Failure scenarios and resolutions
Failure	Resolution
Hardware failure (single point)	IBM provides a database that is resilient from a single point of hardware failure within a zone - no configuration is required.
Zone failure	Automatic failover. The database members are distributed between zones. Configuring three members will provide additional resiliency to multiple zone failures.
Data corruption	Backup restore. Use the restored database in production or for source data to correct the corruption in the restored database. Point-in-time restore. Use the restored database in production or for source data to correct the corruption in the restored database.
Regional failure	Backup restore. Use the restored database in production.

Application-level high-availability

Applications that communicate over networks and cloud services are subject to transient connection failures. You want to design your applications to retry connections when errors are caused by a temporary loss in connectivity to your deployment or to IBM Cloud.

Your applications must be designed to handle temporary interruptions to the database, implement error handling for failed database commands, and implement retry logic to recover from a temporary interruption.

Several minutes of database unavailability or connection interruption are not expected. Open a support case with details if you have periods longer than a minute with no connectivity so we can investigate.

Your responsibilities for HA and DR

The following information can help you create and continuously practice your plan for HA and DR.

When restoring a database from backups or using point-in-time restore, a new database is created with new connection strings. Existing workloads and processes must be adjusted to consume the new connection strings.

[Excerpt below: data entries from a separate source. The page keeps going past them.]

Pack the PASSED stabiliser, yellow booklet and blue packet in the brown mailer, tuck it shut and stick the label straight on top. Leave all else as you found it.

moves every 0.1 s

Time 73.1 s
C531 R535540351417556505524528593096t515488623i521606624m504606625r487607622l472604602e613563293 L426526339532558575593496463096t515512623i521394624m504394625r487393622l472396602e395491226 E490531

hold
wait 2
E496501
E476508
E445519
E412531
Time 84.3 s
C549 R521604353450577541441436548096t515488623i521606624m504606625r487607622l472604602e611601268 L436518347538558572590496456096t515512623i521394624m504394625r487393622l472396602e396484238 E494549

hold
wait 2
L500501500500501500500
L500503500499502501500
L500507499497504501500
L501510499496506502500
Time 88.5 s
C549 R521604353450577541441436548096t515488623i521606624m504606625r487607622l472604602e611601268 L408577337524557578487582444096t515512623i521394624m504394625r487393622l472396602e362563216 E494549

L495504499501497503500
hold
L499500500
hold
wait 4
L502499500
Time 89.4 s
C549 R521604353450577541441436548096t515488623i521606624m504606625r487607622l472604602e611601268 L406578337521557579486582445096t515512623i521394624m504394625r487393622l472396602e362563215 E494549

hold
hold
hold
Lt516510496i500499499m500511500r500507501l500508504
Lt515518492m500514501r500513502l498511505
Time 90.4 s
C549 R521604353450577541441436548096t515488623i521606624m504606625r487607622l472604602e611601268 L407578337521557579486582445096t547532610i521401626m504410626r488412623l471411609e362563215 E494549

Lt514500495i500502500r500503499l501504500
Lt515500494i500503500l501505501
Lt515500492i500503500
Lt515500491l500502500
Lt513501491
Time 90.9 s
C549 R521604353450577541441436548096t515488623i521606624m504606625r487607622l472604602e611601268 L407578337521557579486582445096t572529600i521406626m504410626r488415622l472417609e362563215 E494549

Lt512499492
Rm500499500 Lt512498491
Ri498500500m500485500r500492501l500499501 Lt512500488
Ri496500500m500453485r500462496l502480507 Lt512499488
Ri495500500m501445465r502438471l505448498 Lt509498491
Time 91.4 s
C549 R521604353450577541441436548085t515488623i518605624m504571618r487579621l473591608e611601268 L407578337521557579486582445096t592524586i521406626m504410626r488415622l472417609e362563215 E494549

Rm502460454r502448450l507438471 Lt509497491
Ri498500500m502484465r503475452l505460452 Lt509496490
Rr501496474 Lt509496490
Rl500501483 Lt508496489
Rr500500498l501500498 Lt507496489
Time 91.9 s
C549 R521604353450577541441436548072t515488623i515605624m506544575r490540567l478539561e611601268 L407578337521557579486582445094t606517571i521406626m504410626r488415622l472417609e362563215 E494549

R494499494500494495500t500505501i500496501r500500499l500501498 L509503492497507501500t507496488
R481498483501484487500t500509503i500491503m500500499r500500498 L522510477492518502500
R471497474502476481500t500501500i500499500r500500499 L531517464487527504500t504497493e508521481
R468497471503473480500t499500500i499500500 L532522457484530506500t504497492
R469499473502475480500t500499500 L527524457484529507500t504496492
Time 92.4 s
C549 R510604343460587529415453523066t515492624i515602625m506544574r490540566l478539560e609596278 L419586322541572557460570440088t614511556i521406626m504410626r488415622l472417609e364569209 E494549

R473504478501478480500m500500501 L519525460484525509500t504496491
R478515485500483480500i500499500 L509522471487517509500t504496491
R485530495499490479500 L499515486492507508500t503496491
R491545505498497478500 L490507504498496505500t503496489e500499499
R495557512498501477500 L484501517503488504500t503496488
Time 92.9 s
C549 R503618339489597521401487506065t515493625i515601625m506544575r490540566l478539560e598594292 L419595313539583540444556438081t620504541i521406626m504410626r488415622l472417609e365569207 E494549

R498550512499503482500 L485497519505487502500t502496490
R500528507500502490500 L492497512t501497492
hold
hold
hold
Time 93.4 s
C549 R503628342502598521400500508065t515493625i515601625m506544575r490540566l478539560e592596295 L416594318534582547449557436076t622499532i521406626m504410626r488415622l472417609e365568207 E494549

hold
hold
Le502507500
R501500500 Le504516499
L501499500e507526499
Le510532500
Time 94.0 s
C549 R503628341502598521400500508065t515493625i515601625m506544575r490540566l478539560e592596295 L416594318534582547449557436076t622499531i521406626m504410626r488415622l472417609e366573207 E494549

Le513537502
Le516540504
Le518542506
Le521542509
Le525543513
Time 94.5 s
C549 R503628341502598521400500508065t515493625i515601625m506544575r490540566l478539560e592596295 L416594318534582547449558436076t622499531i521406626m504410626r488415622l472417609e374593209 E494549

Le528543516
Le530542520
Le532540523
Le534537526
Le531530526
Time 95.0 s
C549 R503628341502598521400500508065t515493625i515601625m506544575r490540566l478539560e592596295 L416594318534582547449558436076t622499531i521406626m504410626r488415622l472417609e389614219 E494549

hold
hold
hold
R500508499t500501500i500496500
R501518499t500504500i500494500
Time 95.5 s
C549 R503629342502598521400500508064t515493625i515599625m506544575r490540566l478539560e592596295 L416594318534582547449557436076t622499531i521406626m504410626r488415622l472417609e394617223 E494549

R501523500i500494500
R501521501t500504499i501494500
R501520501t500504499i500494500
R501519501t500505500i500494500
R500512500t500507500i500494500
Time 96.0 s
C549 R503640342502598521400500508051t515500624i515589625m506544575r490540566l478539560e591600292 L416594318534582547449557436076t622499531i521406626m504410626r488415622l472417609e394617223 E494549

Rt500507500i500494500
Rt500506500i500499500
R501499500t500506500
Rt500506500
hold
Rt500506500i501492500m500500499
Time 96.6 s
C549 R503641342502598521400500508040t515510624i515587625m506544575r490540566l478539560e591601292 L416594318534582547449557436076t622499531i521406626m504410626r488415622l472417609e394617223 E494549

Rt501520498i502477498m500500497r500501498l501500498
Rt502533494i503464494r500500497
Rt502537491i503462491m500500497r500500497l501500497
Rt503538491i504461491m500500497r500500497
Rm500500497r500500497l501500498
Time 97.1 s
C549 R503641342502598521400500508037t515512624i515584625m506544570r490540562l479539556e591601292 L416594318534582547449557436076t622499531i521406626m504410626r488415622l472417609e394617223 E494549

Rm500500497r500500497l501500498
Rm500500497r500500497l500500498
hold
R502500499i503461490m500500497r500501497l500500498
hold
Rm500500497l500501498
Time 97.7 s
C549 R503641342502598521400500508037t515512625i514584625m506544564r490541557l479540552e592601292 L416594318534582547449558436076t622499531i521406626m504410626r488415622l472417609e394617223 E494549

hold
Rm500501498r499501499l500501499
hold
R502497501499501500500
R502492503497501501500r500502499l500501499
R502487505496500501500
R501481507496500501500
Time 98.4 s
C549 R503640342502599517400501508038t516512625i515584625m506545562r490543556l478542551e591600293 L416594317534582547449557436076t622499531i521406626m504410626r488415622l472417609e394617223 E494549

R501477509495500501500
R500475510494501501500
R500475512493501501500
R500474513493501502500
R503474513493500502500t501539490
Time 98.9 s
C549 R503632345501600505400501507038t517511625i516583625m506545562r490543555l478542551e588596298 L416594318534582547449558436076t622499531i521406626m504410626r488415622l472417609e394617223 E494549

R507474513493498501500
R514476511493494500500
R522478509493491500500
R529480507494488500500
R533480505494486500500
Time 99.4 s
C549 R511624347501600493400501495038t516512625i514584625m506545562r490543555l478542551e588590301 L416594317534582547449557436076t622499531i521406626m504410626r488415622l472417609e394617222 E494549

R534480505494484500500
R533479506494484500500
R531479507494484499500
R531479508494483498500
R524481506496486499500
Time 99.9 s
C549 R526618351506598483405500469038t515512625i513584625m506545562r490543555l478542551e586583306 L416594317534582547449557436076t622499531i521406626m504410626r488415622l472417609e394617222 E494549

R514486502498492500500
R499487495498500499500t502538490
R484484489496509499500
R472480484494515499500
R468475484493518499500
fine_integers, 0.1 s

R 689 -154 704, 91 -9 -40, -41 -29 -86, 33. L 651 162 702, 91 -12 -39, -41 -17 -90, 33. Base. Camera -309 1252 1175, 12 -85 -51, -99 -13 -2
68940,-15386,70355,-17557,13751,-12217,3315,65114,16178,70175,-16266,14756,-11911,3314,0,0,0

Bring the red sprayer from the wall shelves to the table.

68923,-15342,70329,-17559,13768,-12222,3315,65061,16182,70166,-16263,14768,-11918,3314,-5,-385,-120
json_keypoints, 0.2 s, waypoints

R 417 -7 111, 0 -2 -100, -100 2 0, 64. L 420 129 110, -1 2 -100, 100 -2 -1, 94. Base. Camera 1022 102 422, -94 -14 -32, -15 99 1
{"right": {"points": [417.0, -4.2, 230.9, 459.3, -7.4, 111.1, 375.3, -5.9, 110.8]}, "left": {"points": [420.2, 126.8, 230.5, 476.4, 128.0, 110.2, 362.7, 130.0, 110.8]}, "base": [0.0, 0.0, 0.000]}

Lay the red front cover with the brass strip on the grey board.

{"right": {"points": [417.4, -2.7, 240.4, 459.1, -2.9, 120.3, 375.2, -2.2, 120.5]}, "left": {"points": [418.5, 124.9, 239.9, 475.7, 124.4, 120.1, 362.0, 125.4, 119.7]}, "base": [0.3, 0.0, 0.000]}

Promoting a read replica to a cluster will have a similar impact, although existing read-only portions of the workload will not be impacted.

A recovered database may also need the same customer-created dependencies of the disaster database - make sure the following and other services exist in the recovered region:

IBM® Key Protect for IBM Cloud®
Hyper Protect Crypto Services

Remember that deleting a database also deletes its associated backups. However, deleted databases may be recoverable within a limited timeframe. Refer to the FAQ backups documentation for specific details on database recovery procedures.

It is not possible to copy backups off the IBM Cloud, so consider using the database-specific tools for additional backups. It may be required to recover from malicious database deletion followed by a reclamation-delete of a database. Careful management of IAM access to databases can help reduce exposure to this problem.

The following checklist associated with each feature can help you to create and practice your plan.

Backup restore
- Verify that backups are available at the desired frequency to meet RPO requirements. Managing Cloud Databases backups documents backup frequency. Consider a script using IBM Cloud® Code Engine - Working with the Periodic timer (cron) event producer to create additional on-demand backups to improve RPO if the criticality and size of the database allow.
- There are some restrictions on database restore regions - verify that your restore goals can be achieved by reading managing Cloud Databases backups.
- Verify that the retention period of the backups meet your requirements.
- Schedule test restores regularly to verify that the actual restored times meet the defined RTO. Remember that database size significantly impacts restore time. Consider strategies to minimize restore times, such as breaking down large databases into smaller, more manageable units and purging unused data.
- Verify the Key Protect service.
Point-in-time restore
- Verify the procedures covered earlier.
- Verify desired backup is in the window.

For more information on responsibility ownership between the customer and IBM Cloud for using Databases for MongoDB, see Shared responsibilities for Cloud Databases.

Stay informed: IBM notifications

Updates affecting customer workloads are communicated through IBM Cloud notifications. To stay informed about planned maintenance, announcements, and release notes related to this service, refer to Monitoring notifications and status. In addition, regularly review the Version policy for the latest updates on End-of-Life versions and dates.